Council Votes Tuesday Night to Adopt Haverhill City Council, School Committee Elections Mostly by Ward

Haverhill city councilors previously heard resident input during a Citizens Outreach Committee meeting. (WHAV News file photograph.)

Click image for Haverhill City Council agenda.

A plan to ask the state legislature to mandate election of the City Council and School Committee mostly by wards moves forward Tuesday, more than two years after the issue gained new momentum and four months after Haverhill voters favored it.

Councilors are scheduled to vote on a plan recommended in January by the Mayor’s Task Force on Ward City Council and School Committee. Both the City Council and School Committee would expand to 11 members. Task Force members backed a plan to elect seven city councilors by ward and four citywide, or at-large. For School Committee, one member from each of the city’s seven wards and three citywide would eventually be elected to two-year terms. The mayor would remain the tiebreaker.

“The new electoral system will ensure more diverse representation from every part of the city, so power is not concentrated in just a few neighborhoods. And, it will encourage more people to run for office,” said Latino Coalition of Haverhill President Manuel Matias in a statement Friday.

Councilors will also consider delaying implementation of ward elections for the three School Committee members elected last fall to four-year terms.
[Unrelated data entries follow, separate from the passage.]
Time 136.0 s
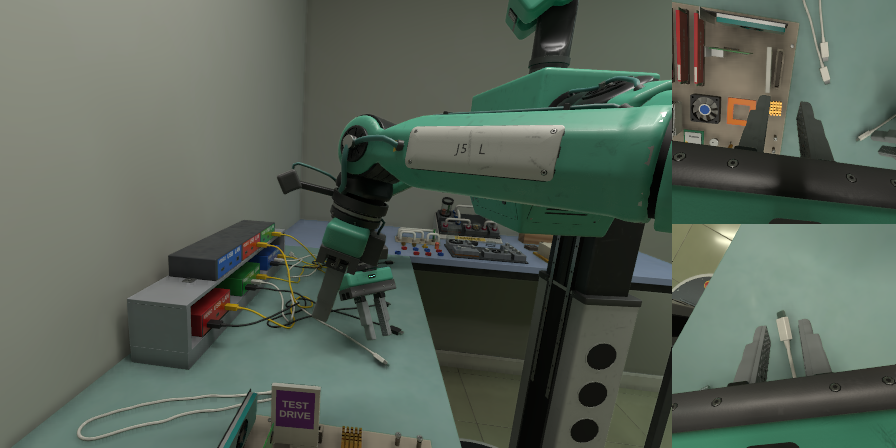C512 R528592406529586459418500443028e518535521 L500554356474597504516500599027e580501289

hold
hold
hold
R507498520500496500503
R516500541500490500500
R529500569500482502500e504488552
This would allow members Paul A. Magliocchetti, Richard J. Rosa and Maura L. Ryan-Ciardiello to complete their terms.

The Latino Coalition and Greater Haverhill Indivisible launched the current effort in January 2020 when it presented a forum, “Exploring the Possibility of Neighborhood Representation.” The forum, which also introduced the idea of electing both the School Committee and City Council by ward, became the most significant effort to alter the city charter in more than 50 years.

Greater Haverhill Indivisible members emailed city councilors this weekend, writing, “We urge you to vote “YES” on the New Hybrid Ward Based Electoral System and send it to the state legislature for final approval. Having a ward system will help Haverhill’s diversity, with policy implications in terms of fair distribution of city services to all neighborhoods.”

The group’s message adds, “Having a councilor and school committee member from each district that we can contact about the issues specific to our neighborhoods and someone who can voice our concerns on the Council will benefit all Haverhill residents. Since the welfare of each neighborhood is affected with the city services that we all share, including some at-large seats at the Council and School Committee will also ensure that issues that affect the larger community are taken into account.”

Last November, 65% of Haverhill voters backed the concept in two non-binding referendum questions on the ballot.

Last July, Boston-based Lawyers for Civil Rights made it clear publicly for the first time that it is working with Haverhill’s Latino Coalition when it sent a letter demanding change to the city’s methods of electing city councilors and School Committee members. The group’s litigation director, Oren Sellstrom, had served as a panelist during the 2020 Haverhill forum.

At the same forum, it was MassInc’s Ben Forman who planted the idea of also electing the School Committee by neighborhood. He pointed to research showing school committees in Gateway Cities do not reflect the same diversity as its student populations.

The Haverhill City Council meets at 7 p.m. remotely and in-person at the Theodore A. Pelosi Jr. Council Chambers, room 202, Haverhill City Hall, 4 Summer St., As a public service, 97.9 WHAV plans to carry the meeting live.